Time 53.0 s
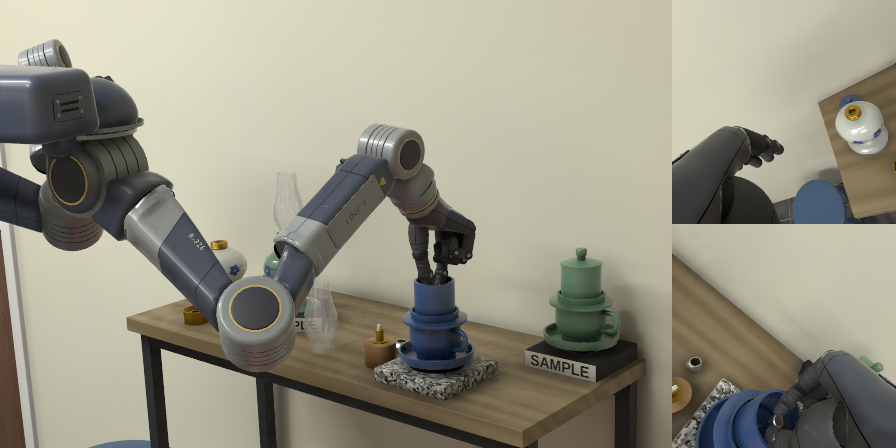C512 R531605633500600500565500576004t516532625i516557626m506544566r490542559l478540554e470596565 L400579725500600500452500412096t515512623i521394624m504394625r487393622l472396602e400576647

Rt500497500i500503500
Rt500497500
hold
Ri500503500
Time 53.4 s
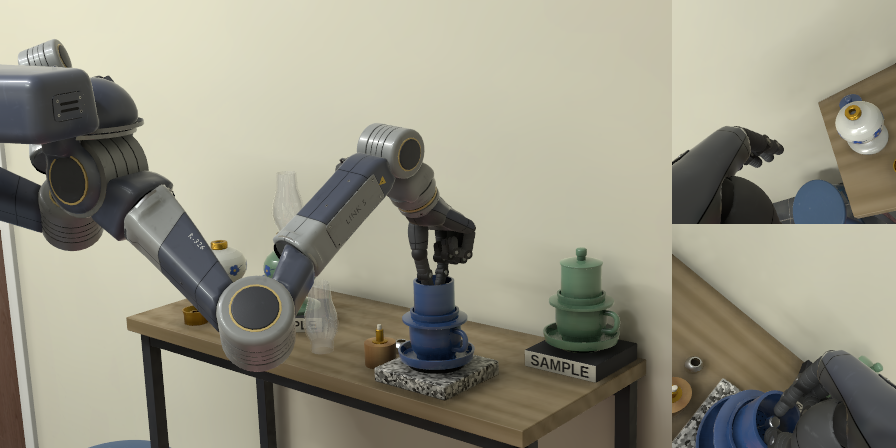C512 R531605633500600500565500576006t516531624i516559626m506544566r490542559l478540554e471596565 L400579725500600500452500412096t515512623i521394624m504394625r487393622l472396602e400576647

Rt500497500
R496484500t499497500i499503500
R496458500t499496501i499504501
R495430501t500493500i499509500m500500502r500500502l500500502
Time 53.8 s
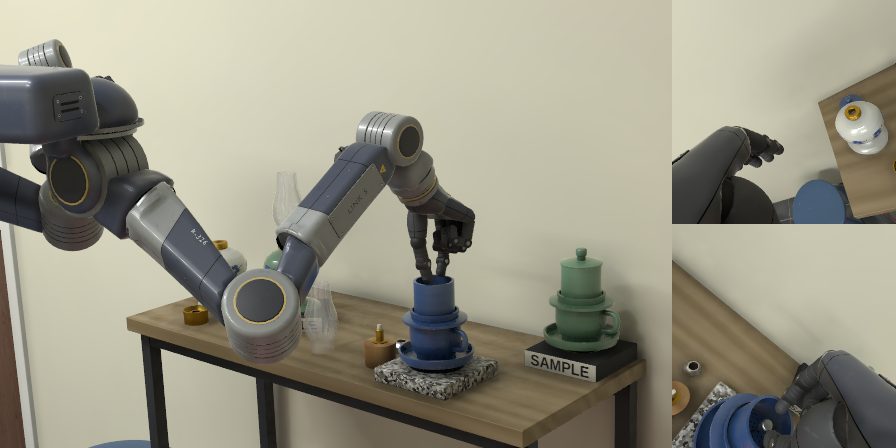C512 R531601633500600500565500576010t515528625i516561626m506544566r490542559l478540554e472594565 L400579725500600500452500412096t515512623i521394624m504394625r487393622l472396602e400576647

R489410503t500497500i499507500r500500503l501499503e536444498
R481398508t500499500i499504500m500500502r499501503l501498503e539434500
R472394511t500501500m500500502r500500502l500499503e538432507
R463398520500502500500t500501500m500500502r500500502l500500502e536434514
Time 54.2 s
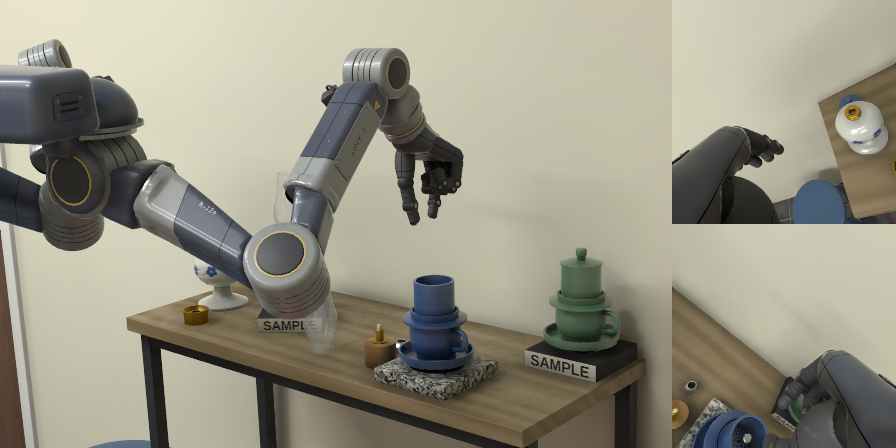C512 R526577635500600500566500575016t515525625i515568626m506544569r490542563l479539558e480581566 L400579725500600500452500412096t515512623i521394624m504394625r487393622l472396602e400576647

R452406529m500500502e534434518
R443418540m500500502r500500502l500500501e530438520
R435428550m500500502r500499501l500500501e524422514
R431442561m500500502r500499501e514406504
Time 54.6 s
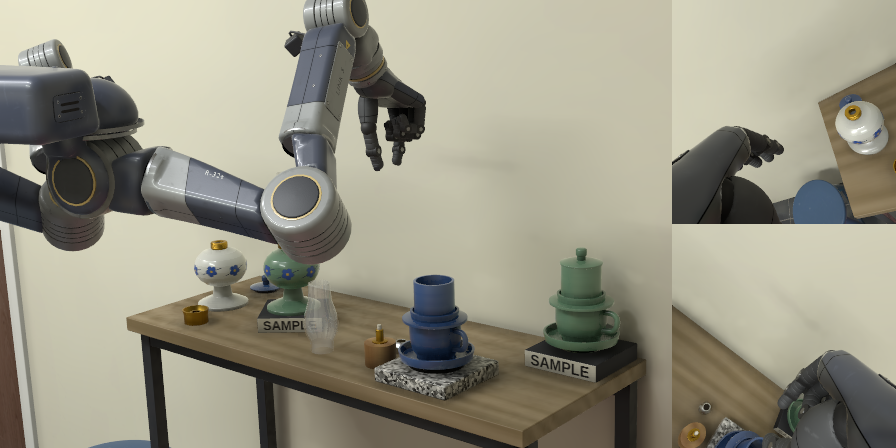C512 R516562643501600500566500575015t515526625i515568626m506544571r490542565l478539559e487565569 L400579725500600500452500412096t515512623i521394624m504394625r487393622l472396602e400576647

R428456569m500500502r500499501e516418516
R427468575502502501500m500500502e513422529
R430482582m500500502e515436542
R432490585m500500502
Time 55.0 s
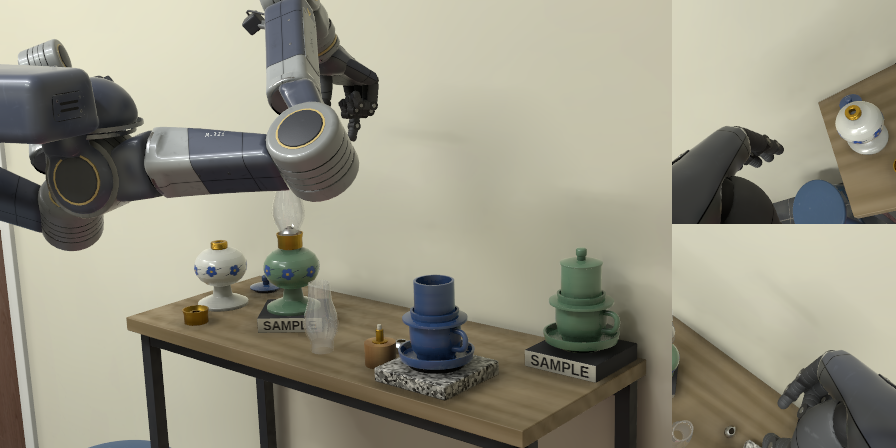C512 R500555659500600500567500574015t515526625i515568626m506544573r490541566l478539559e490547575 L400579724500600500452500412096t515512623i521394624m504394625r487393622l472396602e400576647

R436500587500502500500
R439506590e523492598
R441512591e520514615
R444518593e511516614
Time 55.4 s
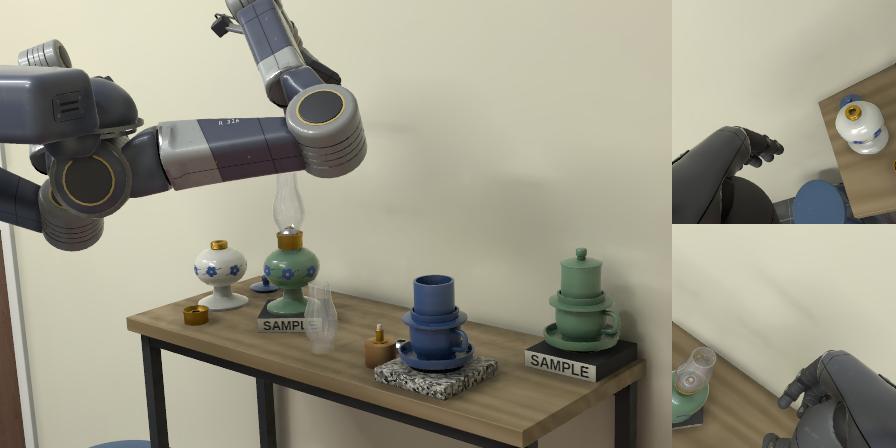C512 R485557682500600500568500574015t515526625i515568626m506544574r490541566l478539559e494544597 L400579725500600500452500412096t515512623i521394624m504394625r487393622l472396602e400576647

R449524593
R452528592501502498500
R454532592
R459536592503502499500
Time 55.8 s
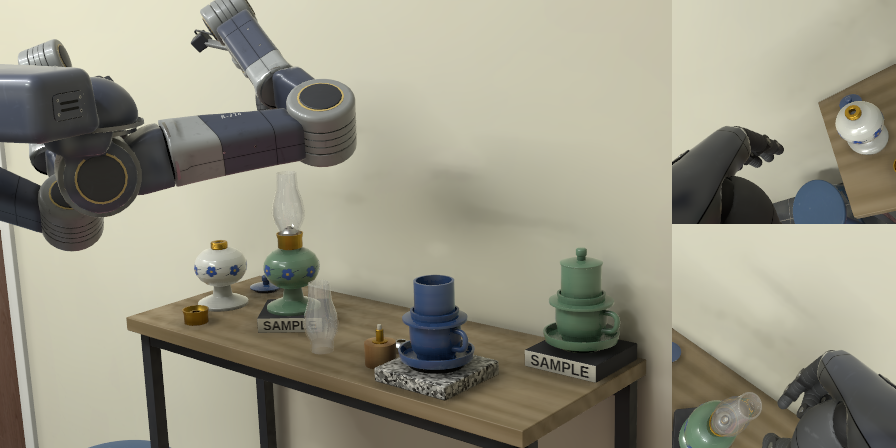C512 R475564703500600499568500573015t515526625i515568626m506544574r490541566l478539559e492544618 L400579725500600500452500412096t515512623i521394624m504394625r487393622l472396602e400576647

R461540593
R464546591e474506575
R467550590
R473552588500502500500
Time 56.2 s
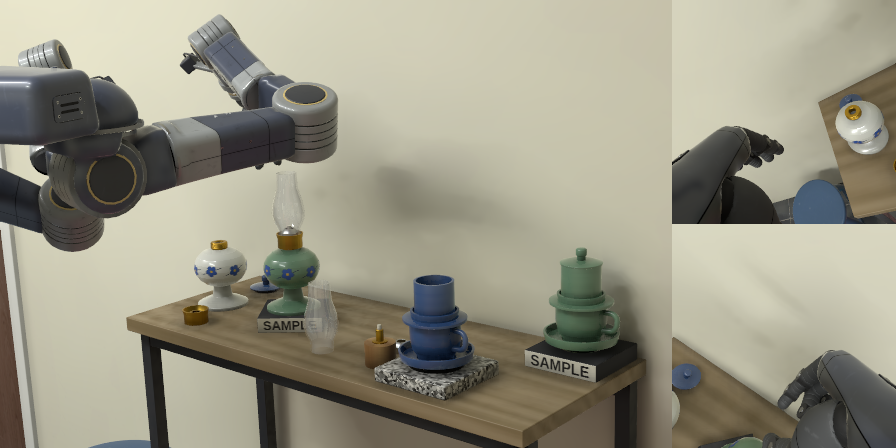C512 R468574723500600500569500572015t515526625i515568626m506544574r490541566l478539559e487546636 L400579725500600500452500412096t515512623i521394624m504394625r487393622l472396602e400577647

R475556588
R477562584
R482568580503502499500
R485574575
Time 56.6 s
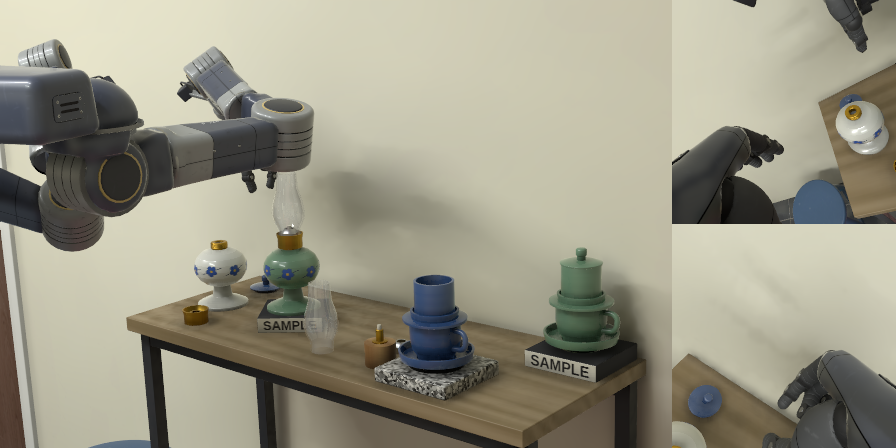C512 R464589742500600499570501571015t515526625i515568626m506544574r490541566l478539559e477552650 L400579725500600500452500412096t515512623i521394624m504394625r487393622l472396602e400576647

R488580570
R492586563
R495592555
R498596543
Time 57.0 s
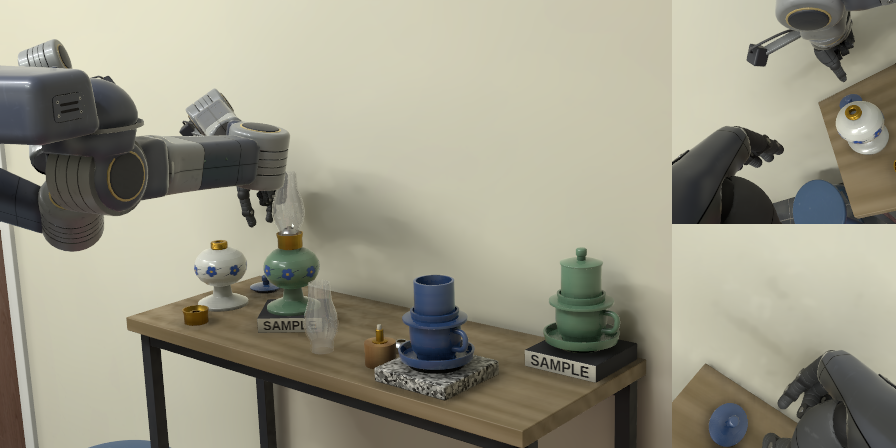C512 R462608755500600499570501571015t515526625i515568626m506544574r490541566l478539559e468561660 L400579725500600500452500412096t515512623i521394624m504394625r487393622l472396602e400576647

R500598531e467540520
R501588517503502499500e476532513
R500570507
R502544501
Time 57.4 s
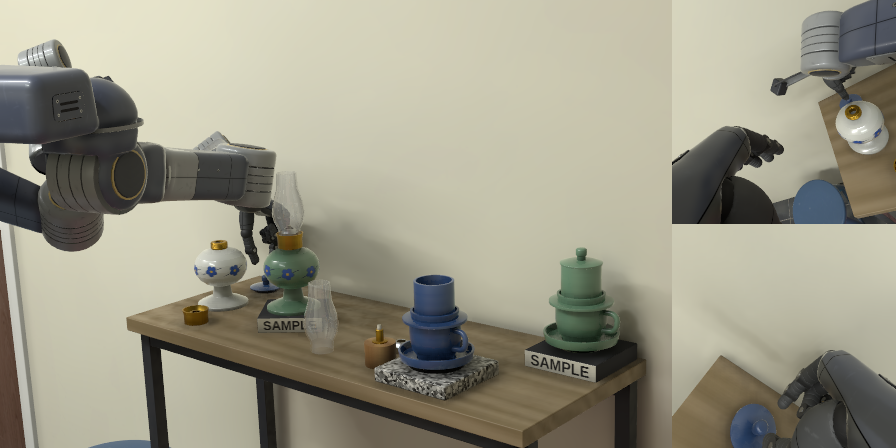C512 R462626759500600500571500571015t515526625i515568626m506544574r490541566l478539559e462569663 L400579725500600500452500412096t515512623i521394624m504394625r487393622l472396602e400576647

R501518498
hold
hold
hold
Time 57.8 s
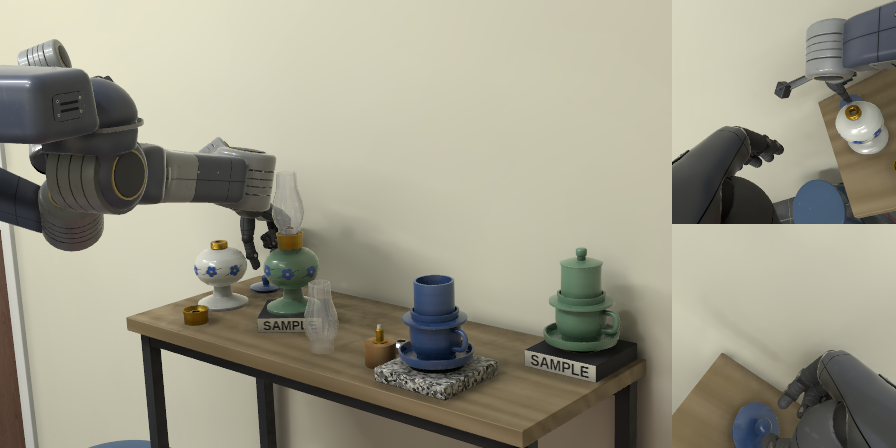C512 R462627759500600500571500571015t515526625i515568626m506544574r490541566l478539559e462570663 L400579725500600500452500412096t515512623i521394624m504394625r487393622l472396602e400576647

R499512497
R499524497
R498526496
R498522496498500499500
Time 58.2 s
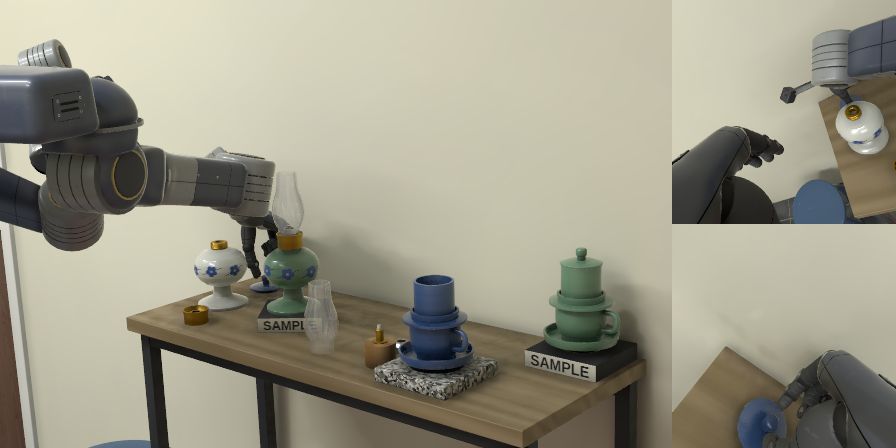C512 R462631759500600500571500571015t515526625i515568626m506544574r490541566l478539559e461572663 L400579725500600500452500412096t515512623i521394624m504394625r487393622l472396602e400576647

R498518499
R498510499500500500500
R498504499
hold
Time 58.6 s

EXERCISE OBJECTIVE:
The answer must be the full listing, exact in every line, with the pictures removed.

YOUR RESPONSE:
Time 53.0 s
C512 R531605633500600500565500576004t516532625i516557626m506544566r490542559l478540554e470596565 L400579725500600500452500412096t515512623i521394624m504394625r487393622l472396602e400576647

Rt500497500i500503500
Rt500497500
hold
Ri500503500
Time 53.4 s
C512 R531605633500600500565500576006t516531624i516559626m506544566r490542559l478540554e471596565 L400579725500600500452500412096t515512623i521394624m504394625r487393622l472396602e400576647

Rt500497500
R496484500t499497500i499503500
R496458500t499496501i499504501
R495430501t500493500i499509500m500500502r500500502l500500502
Time 53.8 s
C512 R531601633500600500565500576010t515528625i516561626m506544566r490542559l478540554e472594565 L400579725500600500452500412096t515512623i521394624m504394625r487393622l472396602e400576647

R489410503t500497500i499507500r500500503l501499503e536444498
R481398508t500499500i499504500m500500502r499501503l501498503e539434500
R472394511t500501500m500500502r500500502l500499503e538432507
R463398520500502500500t500501500m500500502r500500502l500500502e536434514
Time 54.2 s
C512 R526577635500600500566500575016t515525625i515568626m506544569r490542563l479539558e480581566 L400579725500600500452500412096t515512623i521394624m504394625r487393622l472396602e400576647

R452406529m500500502e534434518
R443418540m500500502r500500502l500500501e530438520
R435428550m500500502r500499501l500500501e524422514
R431442561m500500502r500499501e514406504
Time 54.6 s
C512 R516562643501600500566500575015t515526625i515568626m506544571r490542565l478539559e487565569 L400579725500600500452500412096t515512623i521394624m504394625r487393622l472396602e400576647

R428456569m500500502r500499501e516418516
R427468575502502501500m500500502e513422529
R430482582m500500502e515436542
R432490585m500500502
Time 55.0 s
C512 R500555659500600500567500574015t515526625i515568626m506544573r490541566l478539559e490547575 L400579724500600500452500412096t515512623i521394624m504394625r487393622l472396602e400576647

R436500587500502500500
R439506590e523492598
R441512591e520514615
R444518593e511516614
Time 55.4 s
C512 R485557682500600500568500574015t515526625i515568626m506544574r490541566l478539559e494544597 L400579725500600500452500412096t515512623i521394624m504394625r487393622l472396602e400576647

R449524593
R452528592501502498500
R454532592
R459536592503502499500
Time 55.8 s
C512 R475564703500600499568500573015t515526625i515568626m506544574r490541566l478539559e492544618 L400579725500600500452500412096t515512623i521394624m504394625r487393622l472396602e400576647

R461540593
R464546591e474506575
R467550590
R473552588500502500500
Time 56.2 s
C512 R468574723500600500569500572015t515526625i515568626m506544574r490541566l478539559e487546636 L400579725500600500452500412096t515512623i521394624m504394625r487393622l472396602e400577647

R475556588
R477562584
R482568580503502499500
R485574575
Time 56.6 s
C512 R464589742500600499570501571015t515526625i515568626m506544574r490541566l478539559e477552650 L400579725500600500452500412096t515512623i521394624m504394625r487393622l472396602e400576647

R488580570
R492586563
R495592555
R498596543
Time 57.0 s
C512 R462608755500600499570501571015t515526625i515568626m506544574r490541566l478539559e468561660 L400579725500600500452500412096t515512623i521394624m504394625r487393622l472396602e400576647

R500598531e467540520
R501588517503502499500e476532513
R500570507
R502544501
Time 57.4 s
C512 R462626759500600500571500571015t515526625i515568626m506544574r490541566l478539559e462569663 L400579725500600500452500412096t515512623i521394624m504394625r487393622l472396602e400576647

R501518498
hold
hold
hold
Time 57.8 s
C512 R462627759500600500571500571015t515526625i515568626m506544574r490541566l478539559e462570663 L400579725500600500452500412096t515512623i521394624m504394625r487393622l472396602e400576647

R499512497
R499524497
R498526496
R498522496498500499500
Time 58.2 s
C512 R462631759500600500571500571015t515526625i515568626m506544574r490541566l478539559e461572663 L400579725500600500452500412096t515512623i521394624m504394625r487393622l472396602e400576647

R498518499
R498510499500500500500
R498504499
hold
Time 58.6 s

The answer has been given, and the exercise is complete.